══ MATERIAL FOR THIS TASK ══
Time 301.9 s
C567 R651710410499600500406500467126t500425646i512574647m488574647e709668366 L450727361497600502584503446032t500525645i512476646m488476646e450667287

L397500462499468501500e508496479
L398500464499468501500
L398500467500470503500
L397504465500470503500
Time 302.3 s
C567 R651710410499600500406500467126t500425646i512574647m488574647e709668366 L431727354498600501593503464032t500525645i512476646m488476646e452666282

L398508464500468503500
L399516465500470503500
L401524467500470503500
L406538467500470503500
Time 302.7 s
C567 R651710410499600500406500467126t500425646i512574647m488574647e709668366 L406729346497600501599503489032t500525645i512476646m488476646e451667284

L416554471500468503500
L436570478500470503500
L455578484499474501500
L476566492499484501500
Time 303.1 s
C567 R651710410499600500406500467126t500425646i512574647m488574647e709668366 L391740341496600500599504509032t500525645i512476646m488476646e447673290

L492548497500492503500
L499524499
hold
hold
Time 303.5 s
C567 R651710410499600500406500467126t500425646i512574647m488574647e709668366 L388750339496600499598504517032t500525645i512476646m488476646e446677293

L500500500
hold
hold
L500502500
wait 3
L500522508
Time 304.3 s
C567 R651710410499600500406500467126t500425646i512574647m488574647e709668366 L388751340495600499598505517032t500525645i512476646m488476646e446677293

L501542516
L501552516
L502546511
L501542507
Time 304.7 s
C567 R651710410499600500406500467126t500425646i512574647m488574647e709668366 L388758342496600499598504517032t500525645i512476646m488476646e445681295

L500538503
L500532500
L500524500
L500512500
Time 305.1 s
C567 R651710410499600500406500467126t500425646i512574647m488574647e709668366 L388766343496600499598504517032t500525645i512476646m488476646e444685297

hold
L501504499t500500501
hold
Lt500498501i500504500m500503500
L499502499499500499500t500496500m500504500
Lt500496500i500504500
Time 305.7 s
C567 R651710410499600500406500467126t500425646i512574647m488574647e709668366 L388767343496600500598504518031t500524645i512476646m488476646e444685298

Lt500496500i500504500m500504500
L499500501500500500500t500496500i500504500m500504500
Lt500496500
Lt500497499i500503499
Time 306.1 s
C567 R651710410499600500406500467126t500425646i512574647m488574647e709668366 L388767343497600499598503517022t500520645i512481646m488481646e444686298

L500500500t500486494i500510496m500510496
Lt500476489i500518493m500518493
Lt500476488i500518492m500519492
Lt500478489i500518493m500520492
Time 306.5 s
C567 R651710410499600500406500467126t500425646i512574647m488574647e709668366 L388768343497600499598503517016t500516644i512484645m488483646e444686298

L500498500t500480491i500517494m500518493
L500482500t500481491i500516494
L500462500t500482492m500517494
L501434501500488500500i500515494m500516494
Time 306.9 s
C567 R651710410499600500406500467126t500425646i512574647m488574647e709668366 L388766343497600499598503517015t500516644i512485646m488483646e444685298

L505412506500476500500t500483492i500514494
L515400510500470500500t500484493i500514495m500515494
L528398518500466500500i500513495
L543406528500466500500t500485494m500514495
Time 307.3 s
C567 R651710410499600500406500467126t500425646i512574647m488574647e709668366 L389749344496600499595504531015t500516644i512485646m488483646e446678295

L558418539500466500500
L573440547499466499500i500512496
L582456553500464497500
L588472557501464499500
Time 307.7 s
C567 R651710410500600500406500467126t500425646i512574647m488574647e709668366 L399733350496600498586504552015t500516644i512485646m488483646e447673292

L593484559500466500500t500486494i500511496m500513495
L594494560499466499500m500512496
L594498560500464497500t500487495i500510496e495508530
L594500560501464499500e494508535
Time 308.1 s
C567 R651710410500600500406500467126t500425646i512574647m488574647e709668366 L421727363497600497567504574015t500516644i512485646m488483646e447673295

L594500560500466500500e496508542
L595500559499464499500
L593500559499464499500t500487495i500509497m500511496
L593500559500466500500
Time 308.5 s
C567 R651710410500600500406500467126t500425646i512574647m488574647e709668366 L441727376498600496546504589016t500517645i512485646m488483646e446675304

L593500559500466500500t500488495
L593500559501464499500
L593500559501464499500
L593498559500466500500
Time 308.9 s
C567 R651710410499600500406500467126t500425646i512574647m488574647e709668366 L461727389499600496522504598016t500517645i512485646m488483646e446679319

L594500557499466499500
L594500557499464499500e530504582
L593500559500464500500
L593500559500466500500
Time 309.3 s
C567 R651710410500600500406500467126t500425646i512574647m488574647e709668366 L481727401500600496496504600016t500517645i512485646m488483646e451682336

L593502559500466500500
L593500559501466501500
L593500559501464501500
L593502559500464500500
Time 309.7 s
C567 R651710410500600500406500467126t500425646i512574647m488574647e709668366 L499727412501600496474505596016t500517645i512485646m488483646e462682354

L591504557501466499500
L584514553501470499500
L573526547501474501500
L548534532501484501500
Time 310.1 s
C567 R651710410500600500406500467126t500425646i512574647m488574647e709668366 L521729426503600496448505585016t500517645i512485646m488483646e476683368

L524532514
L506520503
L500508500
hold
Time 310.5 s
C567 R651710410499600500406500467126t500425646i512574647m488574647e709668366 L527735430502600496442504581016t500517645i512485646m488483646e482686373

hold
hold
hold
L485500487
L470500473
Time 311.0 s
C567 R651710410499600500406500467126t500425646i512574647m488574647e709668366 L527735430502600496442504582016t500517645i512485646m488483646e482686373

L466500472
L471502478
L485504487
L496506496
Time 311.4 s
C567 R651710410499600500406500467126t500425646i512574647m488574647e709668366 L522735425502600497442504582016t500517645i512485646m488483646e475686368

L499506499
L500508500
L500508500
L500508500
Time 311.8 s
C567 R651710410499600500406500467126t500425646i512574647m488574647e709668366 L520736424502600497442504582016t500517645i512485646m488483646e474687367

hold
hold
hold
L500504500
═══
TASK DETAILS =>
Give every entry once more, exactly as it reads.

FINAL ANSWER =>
Time 301.9 s
C567 R651710410499600500406500467126t500425646i512574647m488574647e709668366 L450727361497600502584503446032t500525645i512476646m488476646e450667287

L397500462499468501500e508496479
L398500464499468501500
L398500467500470503500
L397504465500470503500
Time 302.3 s
C567 R651710410499600500406500467126t500425646i512574647m488574647e709668366 L431727354498600501593503464032t500525645i512476646m488476646e452666282

L398508464500468503500
L399516465500470503500
L401524467500470503500
L406538467500470503500
Time 302.7 s
C567 R651710410499600500406500467126t500425646i512574647m488574647e709668366 L406729346497600501599503489032t500525645i512476646m488476646e451667284

L416554471500468503500
L436570478500470503500
L455578484499474501500
L476566492499484501500
Time 303.1 s
C567 R651710410499600500406500467126t500425646i512574647m488574647e709668366 L391740341496600500599504509032t500525645i512476646m488476646e447673290

L492548497500492503500
L499524499
hold
hold
Time 303.5 s
C567 R651710410499600500406500467126t500425646i512574647m488574647e709668366 L388750339496600499598504517032t500525645i512476646m488476646e446677293

L500500500
hold
hold
L500502500
wait 3
L500522508
Time 304.3 s
C567 R651710410499600500406500467126t500425646i512574647m488574647e709668366 L388751340495600499598505517032t500525645i512476646m488476646e446677293

L501542516
L501552516
L502546511
L501542507
Time 304.7 s
C567 R651710410499600500406500467126t500425646i512574647m488574647e709668366 L388758342496600499598504517032t500525645i512476646m488476646e445681295

L500538503
L500532500
L500524500
L500512500
Time 305.1 s
C567 R651710410499600500406500467126t500425646i512574647m488574647e709668366 L388766343496600499598504517032t500525645i512476646m488476646e444685297

hold
L501504499t500500501
hold
Lt500498501i500504500m500503500
L499502499499500499500t500496500m500504500
Lt500496500i500504500
Time 305.7 s
C567 R651710410499600500406500467126t500425646i512574647m488574647e709668366 L388767343496600500598504518031t500524645i512476646m488476646e444685298

Lt500496500i500504500m500504500
L499500501500500500500t500496500i500504500m500504500
Lt500496500
Lt500497499i500503499
Time 306.1 s
C567 R651710410499600500406500467126t500425646i512574647m488574647e709668366 L388767343497600499598503517022t500520645i512481646m488481646e444686298

L500500500t500486494i500510496m500510496
Lt500476489i500518493m500518493
Lt500476488i500518492m500519492
Lt500478489i500518493m500520492
Time 306.5 s
C567 R651710410499600500406500467126t500425646i512574647m488574647e709668366 L388768343497600499598503517016t500516644i512484645m488483646e444686298

L500498500t500480491i500517494m500518493
L500482500t500481491i500516494
L500462500t500482492m500517494
L501434501500488500500i500515494m500516494
Time 306.9 s
C567 R651710410499600500406500467126t500425646i512574647m488574647e709668366 L388766343497600499598503517015t500516644i512485646m488483646e444685298

L505412506500476500500t500483492i500514494
L515400510500470500500t500484493i500514495m500515494
L528398518500466500500i500513495
L543406528500466500500t500485494m500514495
Time 307.3 s
C567 R651710410499600500406500467126t500425646i512574647m488574647e709668366 L389749344496600499595504531015t500516644i512485646m488483646e446678295

L558418539500466500500
L573440547499466499500i500512496
L582456553500464497500
L588472557501464499500
Time 307.7 s
C567 R651710410500600500406500467126t500425646i512574647m488574647e709668366 L399733350496600498586504552015t500516644i512485646m488483646e447673292

L593484559500466500500t500486494i500511496m500513495
L594494560499466499500m500512496
L594498560500464497500t500487495i500510496e495508530
L594500560501464499500e494508535
Time 308.1 s
C567 R651710410500600500406500467126t500425646i512574647m488574647e709668366 L421727363497600497567504574015t500516644i512485646m488483646e447673295

L594500560500466500500e496508542
L595500559499464499500
L593500559499464499500t500487495i500509497m500511496
L593500559500466500500
Time 308.5 s
C567 R651710410500600500406500467126t500425646i512574647m488574647e709668366 L441727376498600496546504589016t500517645i512485646m488483646e446675304

L593500559500466500500t500488495
L593500559501464499500
L593500559501464499500
L593498559500466500500
Time 308.9 s
C567 R651710410499600500406500467126t500425646i512574647m488574647e709668366 L461727389499600496522504598016t500517645i512485646m488483646e446679319

L594500557499466499500
L594500557499464499500e530504582
L593500559500464500500
L593500559500466500500
Time 309.3 s
C567 R651710410500600500406500467126t500425646i512574647m488574647e709668366 L481727401500600496496504600016t500517645i512485646m488483646e451682336

L593502559500466500500
L593500559501466501500
L593500559501464501500
L593502559500464500500
Time 309.7 s
C567 R651710410500600500406500467126t500425646i512574647m488574647e709668366 L499727412501600496474505596016t500517645i512485646m488483646e462682354

L591504557501466499500
L584514553501470499500
L573526547501474501500
L548534532501484501500
Time 310.1 s
C567 R651710410500600500406500467126t500425646i512574647m488574647e709668366 L521729426503600496448505585016t500517645i512485646m488483646e476683368

L524532514
L506520503
L500508500
hold
Time 310.5 s
C567 R651710410499600500406500467126t500425646i512574647m488574647e709668366 L527735430502600496442504581016t500517645i512485646m488483646e482686373

hold
hold
hold
L485500487
L470500473
Time 311.0 s
C567 R651710410499600500406500467126t500425646i512574647m488574647e709668366 L527735430502600496442504582016t500517645i512485646m488483646e482686373

L466500472
L471502478
L485504487
L496506496
Time 311.4 s
C567 R651710410499600500406500467126t500425646i512574647m488574647e709668366 L522735425502600497442504582016t500517645i512485646m488483646e475686368

L499506499
L500508500
L500508500
L500508500
Time 311.8 s
C567 R651710410499600500406500467126t500425646i512574647m488574647e709668366 L520736424502600497442504582016t500517645i512485646m488483646e474687367

hold
hold
hold
L500504500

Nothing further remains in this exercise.